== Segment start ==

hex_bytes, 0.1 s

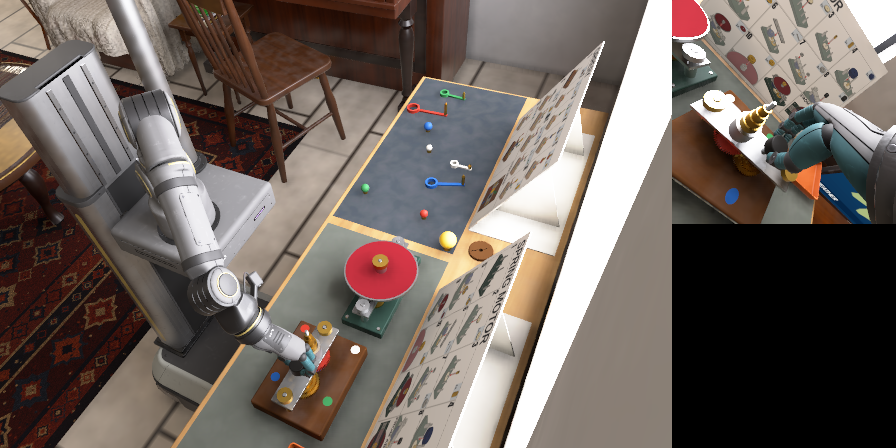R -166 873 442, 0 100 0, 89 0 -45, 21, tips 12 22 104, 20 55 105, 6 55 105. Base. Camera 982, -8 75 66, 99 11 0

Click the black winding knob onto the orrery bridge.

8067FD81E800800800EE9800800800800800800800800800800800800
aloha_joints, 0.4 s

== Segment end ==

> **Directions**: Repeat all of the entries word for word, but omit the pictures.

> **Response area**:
hex_bytes, 0.1 s

R -166 873 442, 0 100 0, 89 0 -45, 21, tips 12 22 104, 20 55 105, 6 55 105. Base. Camera 982, -8 75 66, 99 11 0

Click the black winding knob onto the orrery bridge.

8067FD81E800800800EE9800800800800800800800800800800800800
aloha_joints, 0.4 s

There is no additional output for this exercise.